Tribunal de commerce de Meaux, le 13 janvier 2025, n°2024015445

Le Tribunal de commerce de Meaux, par jugement du 13 janvier 2025, a ouvert une procédure de redressement judiciaire à l’encontre d’une société. Cette décision intervient à la suite d’une requête du ministère public fondée sur l’article L. 631-5 du code de commerce. Le tribunal a ordonné une enquête préalable pour évaluer la situation de l’entreprise. Il constate ensuite l’impossibilité de faire face au passif exigible avec l’actif disponible. Le jugement ouvre une période d’observation et nomme les différents organes de la procédure. La question posée est celle des conditions et des modalités d’ouverture d’un redressement judiciaire sur requête du ministère public. Le tribunal retient la cessation des paiements et organise les suites de la procédure.

**L’ouverture du redressement judiciaire par le ministère public**

Le jugement illustre la mise en œuvre de la saisine d’office par l’autorité publique. L’article L. 631-5 du code de commerce permet au procureur de la République de requérir l’ouverture d’une procédure. Le tribunal rappelle que cette faculté est subordonnée à une condition légale. Il « peut dès à présent, ouvrir une procédure de redressement judiciaire » après avoir recueilli les informations nécessaires. Le contrôle du juge demeure entier sur l’appréciation de la situation économique. La décision montre le rôle complémentaire du parquet en matière de prévention des défaillances d’entreprises.

L’intervention du ministère public ne dispense pas le tribunal d’une instruction contradictoire. Une enquête préalable a été ordonnée pour recueillir tous renseignements. Le tribunal fonde son intime conviction sur les éléments ainsi rassemblés. Il relève que la société « se trouve dans l’impossibilité de faire face à son passif exigible avec son actif disponible ». Le montant du passif, bien que modique, suffit à caractériser l’état de cessation des paiements. La saisine publique assure la protection de l’ordre économique lorsque l’entreprise ne saisit pas elle-même le juge.

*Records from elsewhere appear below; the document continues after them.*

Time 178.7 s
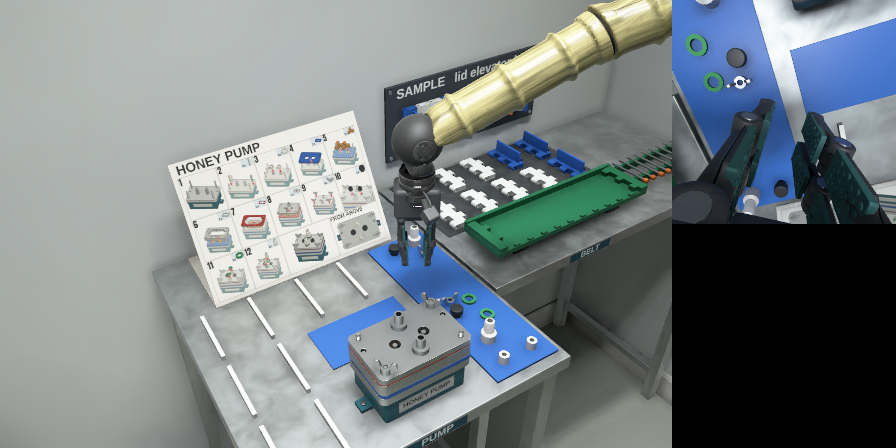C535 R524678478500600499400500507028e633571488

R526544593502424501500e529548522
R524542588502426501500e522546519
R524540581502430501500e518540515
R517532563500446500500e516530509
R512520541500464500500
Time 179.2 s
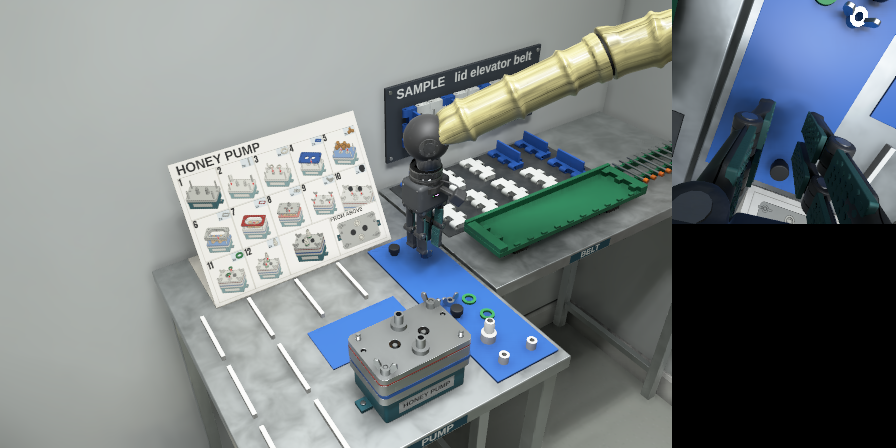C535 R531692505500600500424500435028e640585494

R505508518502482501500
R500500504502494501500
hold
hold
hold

**L’organisation des mesures provisoires et des perspectives de redressement**

Le tribunal fixe les paramètres initiaux de la procédure avec une vision prospective. La date de cessation des paiements est arrêtée de manière provisoire au 13 juillet 2023. Cette rétroactivité permet d’englober une période significative pour l’analyse. La période d’observation est ouverte jusqu’au 13 juillet 2025. Le juge souligne que l’objectif est de « rechercher les perspectives de redressement ». La procédure est ainsi orientée vers une possible continuation de l’activité, conformément à l’esprit du livre VI du code de commerce.

Les mesures d’administration et de contrôle sont immédiatement mises en place. Un juge-commissaire et un mandataire judiciaire sont désignés. Le tribunal ordonne la réalisation d’un inventaire et la désignation d’un représentant des salariés. Il impose surtout le dépôt d’un « premier rapport précisant si l’entreprise dispose des capacités financières suffisantes à sa poursuite d’activité ». Cette exigence rapide témoigne d’une gestion dynamique de l’observation. Le juge anticipe l’échéance prochaine où il devra statuer sur le maintien de l’activité ou la liquidation.

Source : Cour de cassation – Base Open Data « Judilibre » & « Légifrance ».